In this article, Thomas Breda and Mélina Hillion show that gender bias in recruitment can vary greatly, depending on the context under study. Two essential parameters explain the bias: the degree of under-representation of one gender or another in a given discipline, and the level (of studies) at which the evaluation takes place. The authors use as a “natural experiment” the three public competitions to recruit teachers in France, from primary school to higher education: the “Agrégation” (for higher level teaching) in 11 distinct disciplines, the CAPES (for mainly primary teaching) in 9 distinct disciplines, and the recruitment competition for school teacher positions (“professeurs”). Comparing the marks obtained for the period 2006-2013 by more than 100,000 candidates in non-anonymous oral exams and anonymous written tests in these competitions, they observe an assessment bias in favour of the minority gender, a bias that increases greatly with the degree of under-representation of the latter in the discipline. This bias slightly favours men in literature and languages, and broadly favours women in mathematics, physics and philosophy. In these latter disciplines, the proportion of women who do well enough to be admitted to the CAPES and the Agrégation increases from 10 to 20% between the written and oral exams. Several complementary tests confirm that these results reflect positive discrimination by the assessors rather than differences in competence among the candidates (1). In addition, the phenomenon is stronger in the Agrégation than in the CAPES, but non-existent in the competition to recruit teachers for the upper years of high school. These findings suggest that there is no “negative” discrimination at the point of hiring against women highly qualified in the disciplines where they are under-represented. On the other hand, we cannot exclude the existence of such discriminatory practices earlier along the educational path or during recruitment for less-qualified positions.

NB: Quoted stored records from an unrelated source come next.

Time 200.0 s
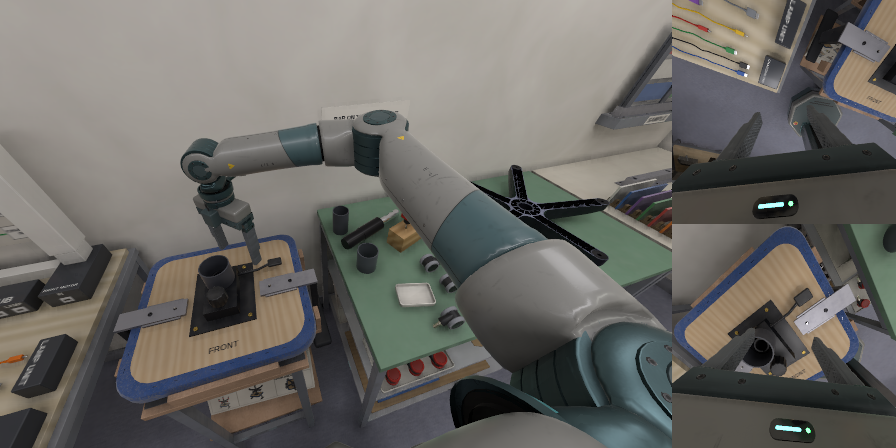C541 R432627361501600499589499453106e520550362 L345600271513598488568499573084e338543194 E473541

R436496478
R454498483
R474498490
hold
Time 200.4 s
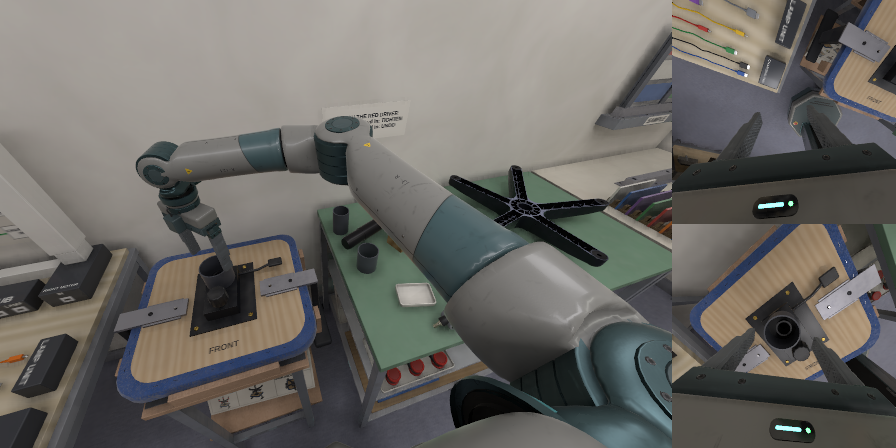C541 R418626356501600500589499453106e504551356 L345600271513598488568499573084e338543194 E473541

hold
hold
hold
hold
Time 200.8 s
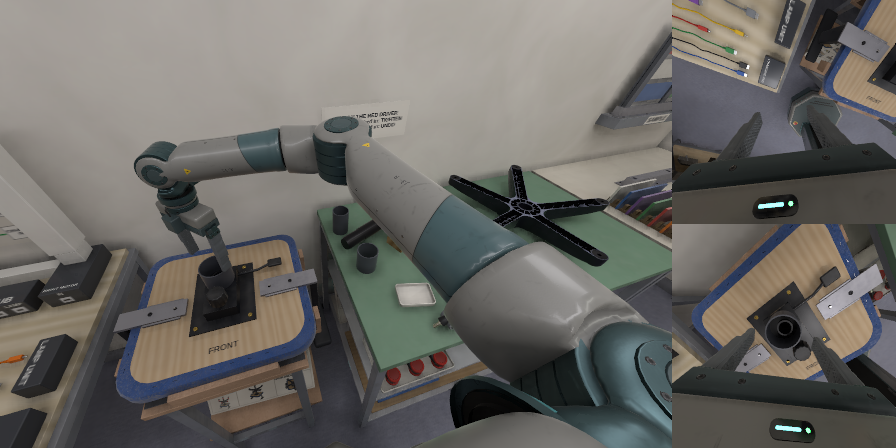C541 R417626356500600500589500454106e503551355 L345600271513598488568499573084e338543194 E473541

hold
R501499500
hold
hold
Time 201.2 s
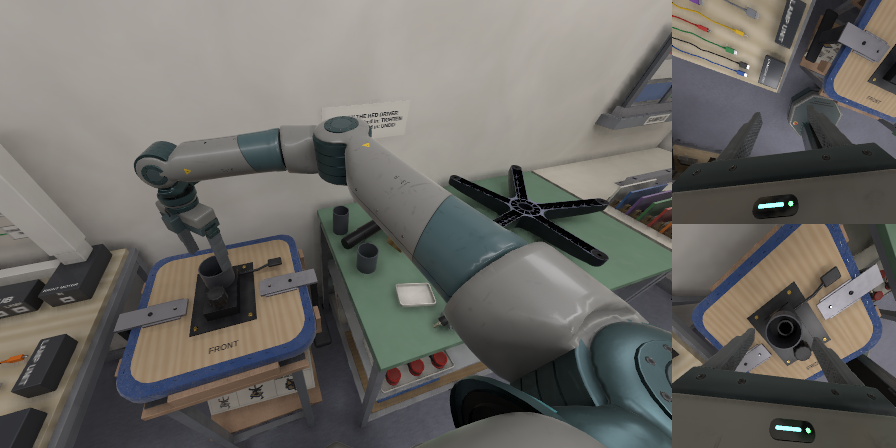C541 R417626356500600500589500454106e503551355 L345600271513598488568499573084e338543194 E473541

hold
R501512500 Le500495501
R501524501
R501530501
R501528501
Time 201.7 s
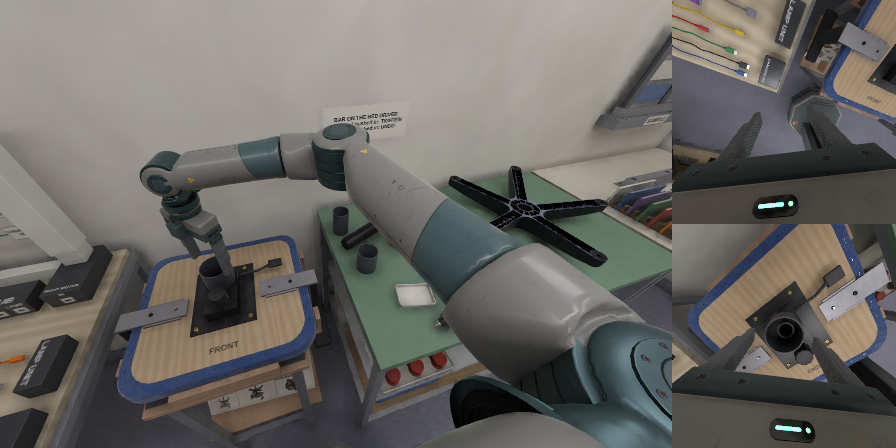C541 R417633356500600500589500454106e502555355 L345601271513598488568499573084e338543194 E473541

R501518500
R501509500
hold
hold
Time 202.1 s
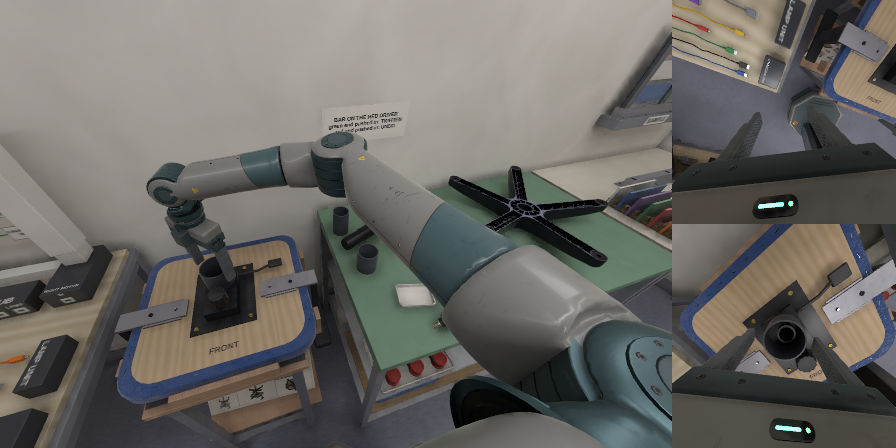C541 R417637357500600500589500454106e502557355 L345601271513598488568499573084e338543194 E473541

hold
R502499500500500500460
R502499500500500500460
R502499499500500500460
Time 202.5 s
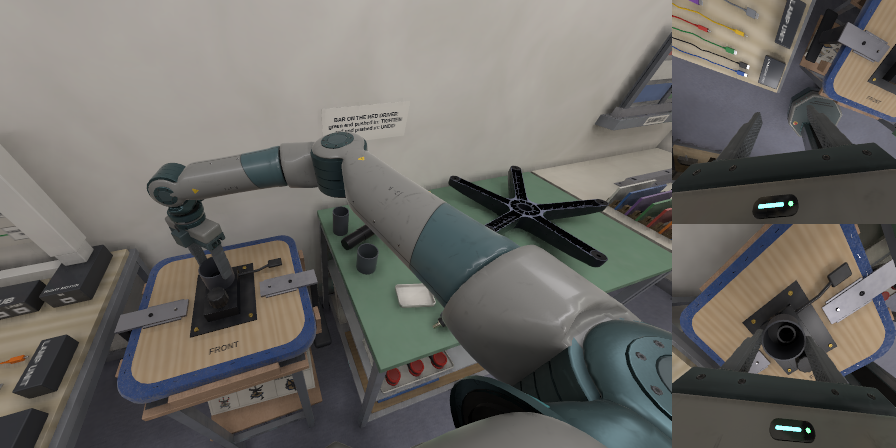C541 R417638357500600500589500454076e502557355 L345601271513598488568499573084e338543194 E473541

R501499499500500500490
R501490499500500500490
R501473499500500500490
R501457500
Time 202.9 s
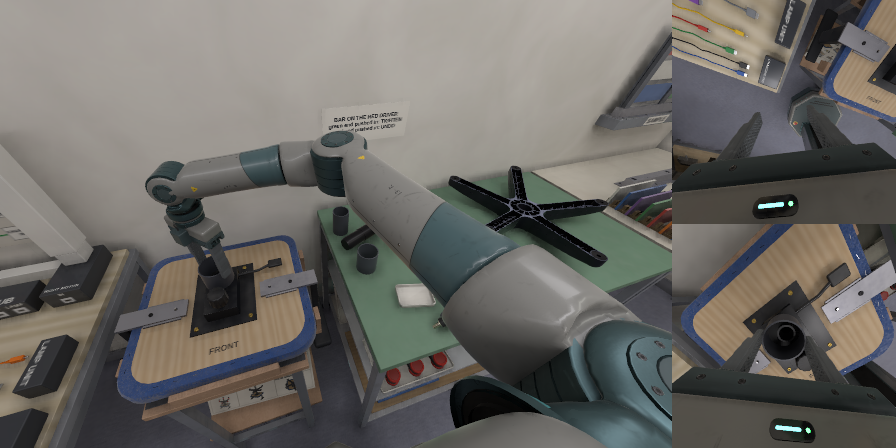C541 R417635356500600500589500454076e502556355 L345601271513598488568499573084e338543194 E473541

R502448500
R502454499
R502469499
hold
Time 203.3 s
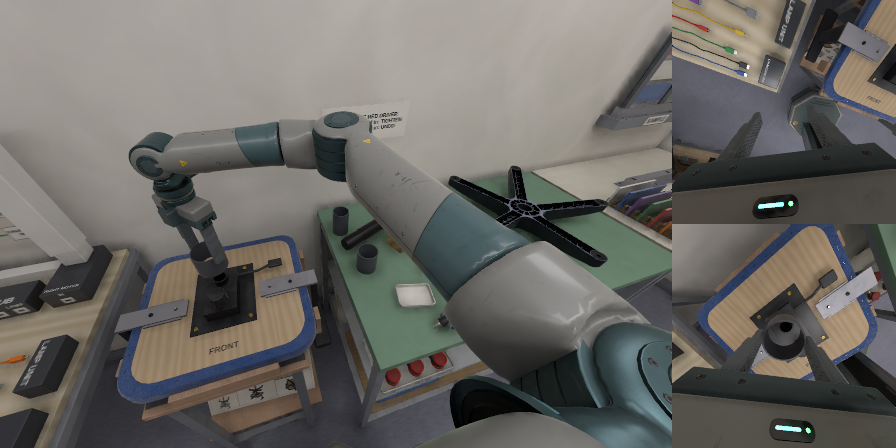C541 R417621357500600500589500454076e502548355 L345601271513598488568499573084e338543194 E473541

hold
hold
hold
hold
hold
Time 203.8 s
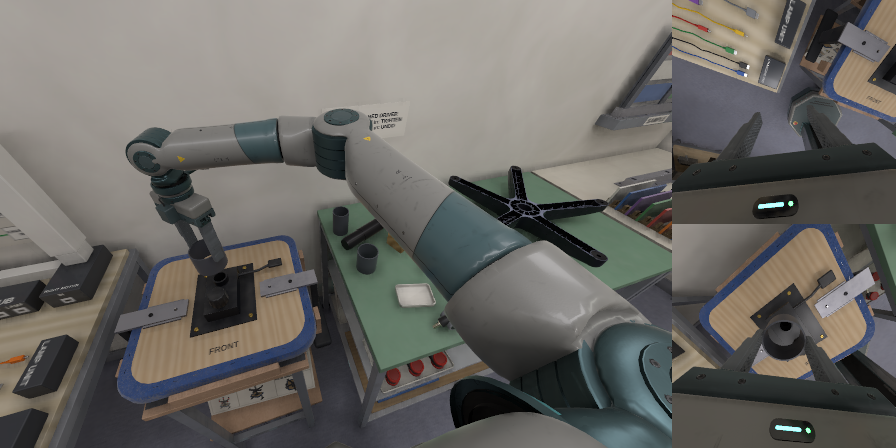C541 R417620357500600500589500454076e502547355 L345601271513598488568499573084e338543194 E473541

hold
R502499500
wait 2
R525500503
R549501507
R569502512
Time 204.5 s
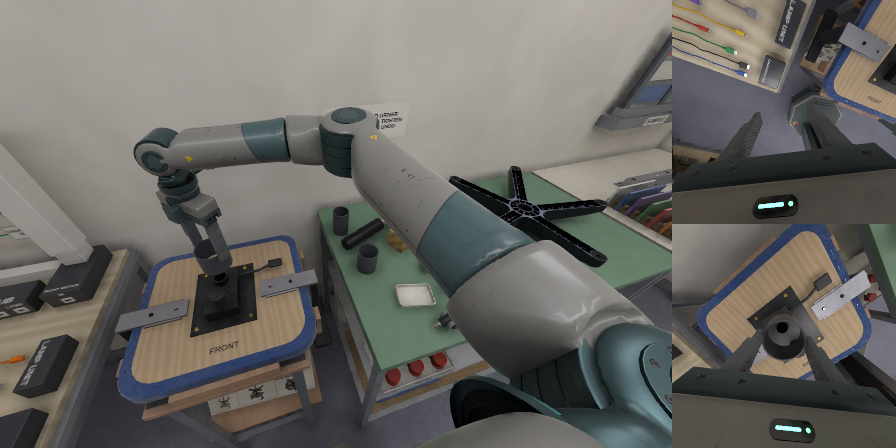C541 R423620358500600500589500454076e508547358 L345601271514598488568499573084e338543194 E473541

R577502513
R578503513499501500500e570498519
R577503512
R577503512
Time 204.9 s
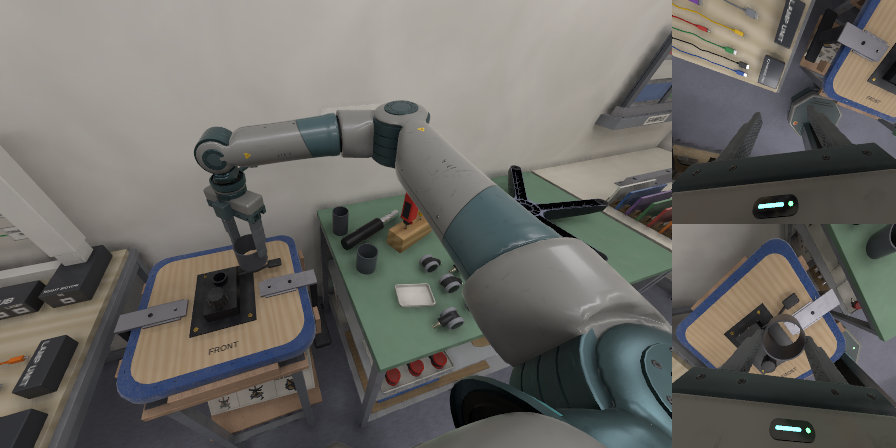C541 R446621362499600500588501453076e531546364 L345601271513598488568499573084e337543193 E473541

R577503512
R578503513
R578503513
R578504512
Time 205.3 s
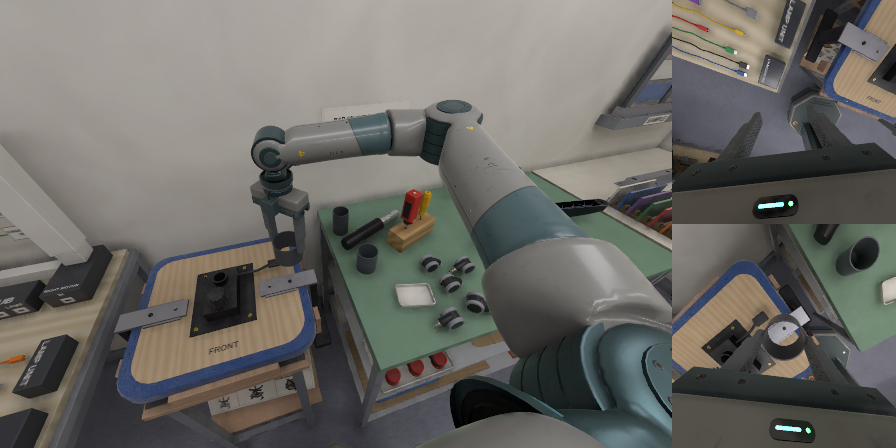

The findings contribute to public debate and can help us to choose the most appropriate ways to increase the presence of women in fields where they are currently under-represented. The study suggests, first of all, that policies aimed at limiting discrimination and challenging gender stereotypes should concentrate more on the preliminary steps in the process of academic orientation. It also shows that initiatives that render the recruitment process completely or partially anonymous (for example, the use of anonymous CVs) risk leading to the opposite effect to the one intended. Finally, the results suggest that young women and young men can take up study paths traditionally reserved for the other gender without fear of being discriminated against. Broadcasting this information could put an end to the widespread notion that women are systematically discriminated against in the sciences (around 60% of senior high school students believe this) and thus limit the problem of self-censorship that leads young women and men to reject non-traditional education streams.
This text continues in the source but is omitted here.